A Riesz energy based approach to generating dispersed dot patterns for halftoning applications

In many halftoning applications there is a need to generate a dispersed pattern of dots that is pleasing to the eye. We propose a method based on Riesz energy minimization that produces superior patterns than other techniques such as Direct Binary Search and k-means. We illustrate the proposed technique and discuss implementation issues including nonlinear programming techniques and memory-constrained implementations.

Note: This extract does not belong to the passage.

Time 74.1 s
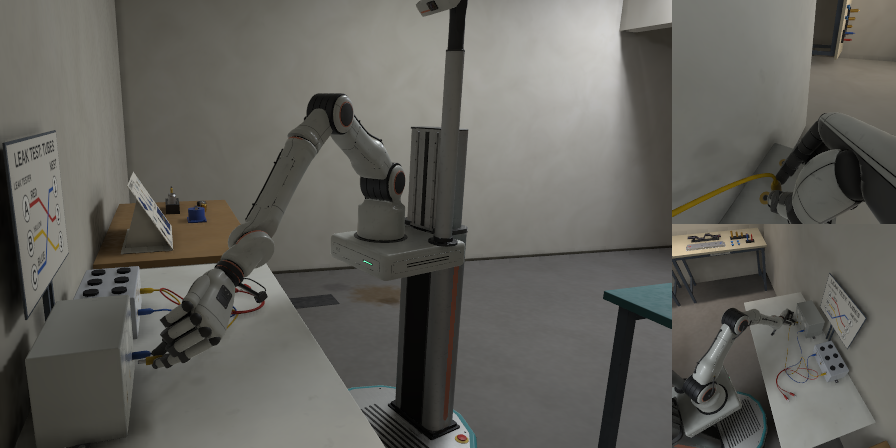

An uniformity algorithm for high-speed fixed-array printers

In this paper we propose an automated solution that compensates for CMYK inkjet printer output non-uniformities. The solution is applied to a printer employing fixed printhead arrays. The algorithm initially pre-processes scanned image of printed output to isolate the desired region of interest. The region of interest information is utilized to extract non-uniformities across the entire printed area. Finally, the algorithm concludes in a calibration step that enables compensation of the identified non-uniformities and provides the desired tonal target response.

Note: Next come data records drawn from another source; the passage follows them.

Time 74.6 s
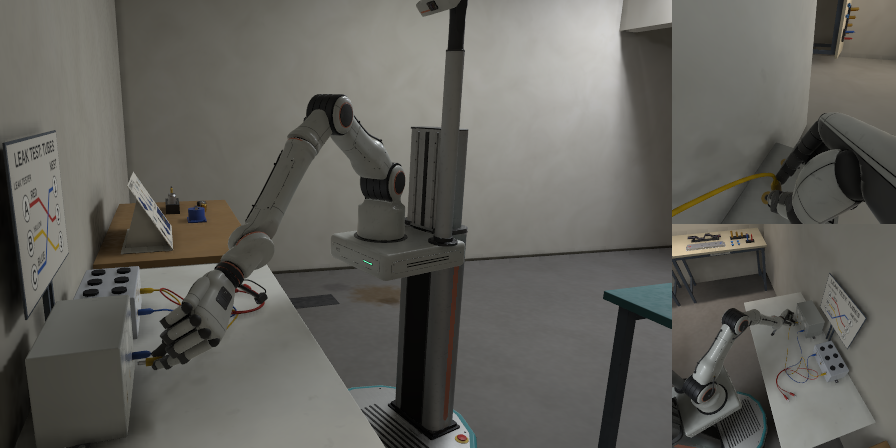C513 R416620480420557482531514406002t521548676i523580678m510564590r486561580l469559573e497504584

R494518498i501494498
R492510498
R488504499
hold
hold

Direct binary search (DBS) algorithm with constraints

In this paper, we describe adding constraints to the Direct Binary Search (DBS) algorithm. An example of a useful constraint, illustrated in this paper, is having only one dot per column and row. DBS with such constraints requires greater than two toggles during each trial operation. Implementations of the DBS algorithm traditionally limit operations to either one toggle or swap during each trial. The example case in this paper produces a wrap-around pattern with uniformly distributed ON pixels which will have a pleasing appearance with precisely one ON pixel per each column and row. The algorithm starts with an initial continuous tone image and an initial pattern having only one ON pixel per column and row. The auto correlation function of Human Visual System (HVS) model is determined along with an initial perceived error. Multiple operation pixel error processing during each iteration is used to enforce the one ON pixel per column and row constraint. The constraint of a single ON pixel per column and row is used as an example in this paper. Further modification of the DBS algorithm for other constraints is possible, based on the details given in the paper. A mathematical framework to extend the algorithm to the more general case of Direct Multi-bit Search (DMS) is presented.